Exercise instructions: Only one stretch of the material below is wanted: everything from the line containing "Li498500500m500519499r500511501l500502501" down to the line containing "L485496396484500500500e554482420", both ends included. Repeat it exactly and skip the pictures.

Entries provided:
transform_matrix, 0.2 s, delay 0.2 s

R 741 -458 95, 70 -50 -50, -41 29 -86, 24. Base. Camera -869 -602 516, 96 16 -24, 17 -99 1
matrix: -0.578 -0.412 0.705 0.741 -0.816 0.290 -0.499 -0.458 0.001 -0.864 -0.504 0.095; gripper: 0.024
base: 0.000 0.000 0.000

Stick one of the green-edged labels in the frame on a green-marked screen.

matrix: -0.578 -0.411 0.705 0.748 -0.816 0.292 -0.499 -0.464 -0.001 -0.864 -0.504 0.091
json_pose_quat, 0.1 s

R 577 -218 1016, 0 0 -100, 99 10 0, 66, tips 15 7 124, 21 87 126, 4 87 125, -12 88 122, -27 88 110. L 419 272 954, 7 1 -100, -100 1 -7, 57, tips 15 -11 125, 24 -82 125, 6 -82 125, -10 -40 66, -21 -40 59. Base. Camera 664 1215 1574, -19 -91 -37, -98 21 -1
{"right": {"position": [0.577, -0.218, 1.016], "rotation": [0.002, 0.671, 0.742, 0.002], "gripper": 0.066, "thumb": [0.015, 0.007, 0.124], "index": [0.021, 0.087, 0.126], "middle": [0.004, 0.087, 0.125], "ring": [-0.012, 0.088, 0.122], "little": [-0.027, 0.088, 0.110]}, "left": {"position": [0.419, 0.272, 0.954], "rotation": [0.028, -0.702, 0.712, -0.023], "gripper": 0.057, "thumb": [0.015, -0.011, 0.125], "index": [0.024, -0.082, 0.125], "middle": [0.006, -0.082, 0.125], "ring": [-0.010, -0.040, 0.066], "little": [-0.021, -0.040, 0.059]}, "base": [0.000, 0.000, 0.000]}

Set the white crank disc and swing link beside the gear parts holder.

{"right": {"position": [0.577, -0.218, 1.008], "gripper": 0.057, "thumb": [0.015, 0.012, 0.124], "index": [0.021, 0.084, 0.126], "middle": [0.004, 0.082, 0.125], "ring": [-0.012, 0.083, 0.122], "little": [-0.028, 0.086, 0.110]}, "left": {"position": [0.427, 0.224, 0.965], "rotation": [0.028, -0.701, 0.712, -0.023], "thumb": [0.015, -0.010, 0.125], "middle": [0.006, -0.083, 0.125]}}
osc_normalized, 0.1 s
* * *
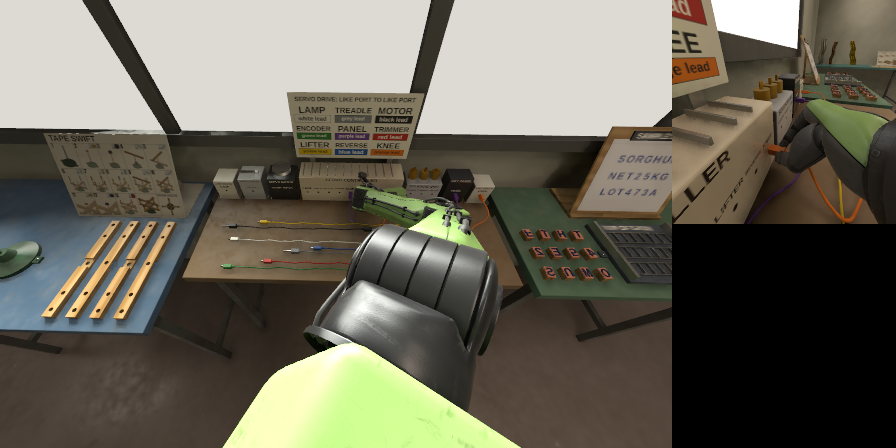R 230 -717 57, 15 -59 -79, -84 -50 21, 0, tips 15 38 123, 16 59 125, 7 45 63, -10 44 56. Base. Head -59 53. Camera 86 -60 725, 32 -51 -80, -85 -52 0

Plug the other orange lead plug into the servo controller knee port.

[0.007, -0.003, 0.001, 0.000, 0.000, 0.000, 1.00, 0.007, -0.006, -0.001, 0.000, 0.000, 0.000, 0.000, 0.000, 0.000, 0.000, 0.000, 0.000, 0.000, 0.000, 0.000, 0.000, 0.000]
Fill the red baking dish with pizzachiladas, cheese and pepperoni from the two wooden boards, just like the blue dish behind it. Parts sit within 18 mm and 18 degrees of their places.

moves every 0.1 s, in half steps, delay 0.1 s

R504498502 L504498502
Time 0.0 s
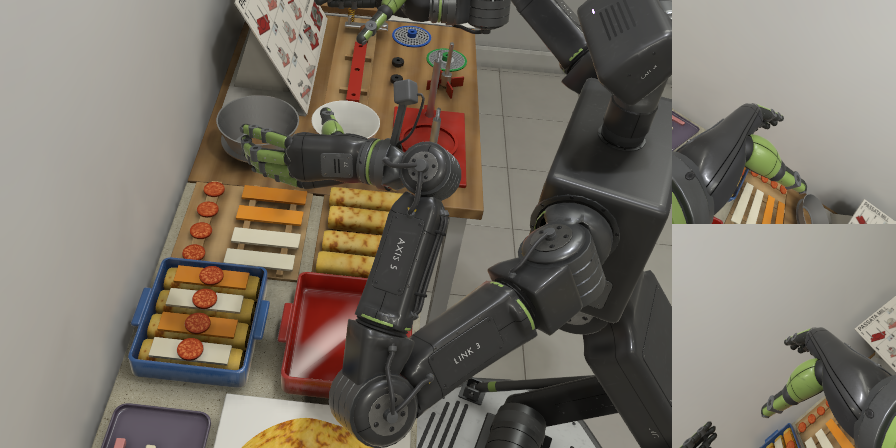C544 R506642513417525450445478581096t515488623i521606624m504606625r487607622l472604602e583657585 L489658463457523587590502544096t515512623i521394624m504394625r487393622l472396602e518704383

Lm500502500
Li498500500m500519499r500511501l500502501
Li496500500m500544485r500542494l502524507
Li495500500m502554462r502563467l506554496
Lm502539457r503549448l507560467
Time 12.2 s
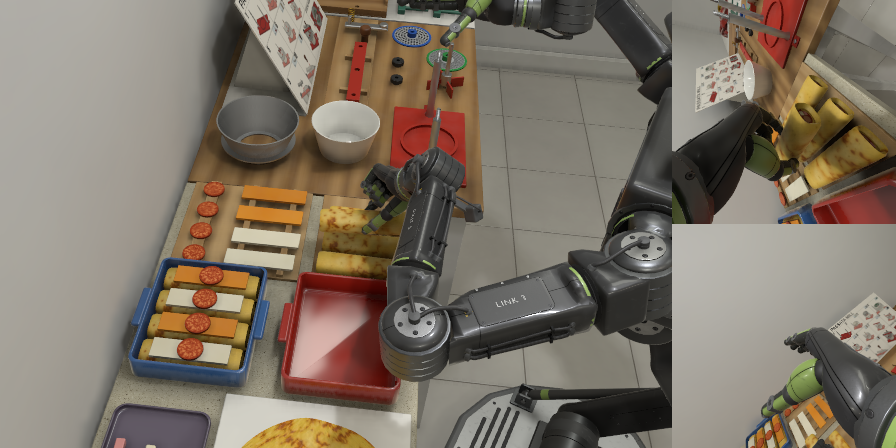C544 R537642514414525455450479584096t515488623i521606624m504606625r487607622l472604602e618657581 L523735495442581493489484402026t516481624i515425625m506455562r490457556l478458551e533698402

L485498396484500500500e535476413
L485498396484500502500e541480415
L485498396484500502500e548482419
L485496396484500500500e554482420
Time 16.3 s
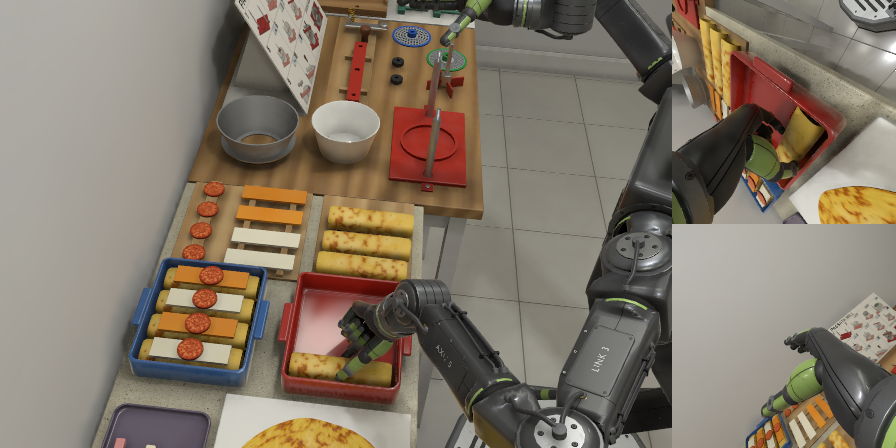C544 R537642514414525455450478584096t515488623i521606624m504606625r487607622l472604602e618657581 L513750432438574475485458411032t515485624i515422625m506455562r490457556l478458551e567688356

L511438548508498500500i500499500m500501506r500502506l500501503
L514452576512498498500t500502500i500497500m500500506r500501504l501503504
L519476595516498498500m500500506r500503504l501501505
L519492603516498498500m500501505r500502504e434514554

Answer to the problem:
Li498500500m500519499r500511501l500502501
Li496500500m500544485r500542494l502524507
Li495500500m502554462r502563467l506554496
Lm502539457r503549448l507560467
Time 12.2 s
C544 R537642514414525455450479584096t515488623i521606624m504606625r487607622l472604602e618657581 L523735495442581493489484402026t516481624i515425625m506455562r490457556l478458551e533698402

L485498396484500500500e535476413
L485498396484500502500e541480415
L485498396484500502500e548482419
L485496396484500500500e554482420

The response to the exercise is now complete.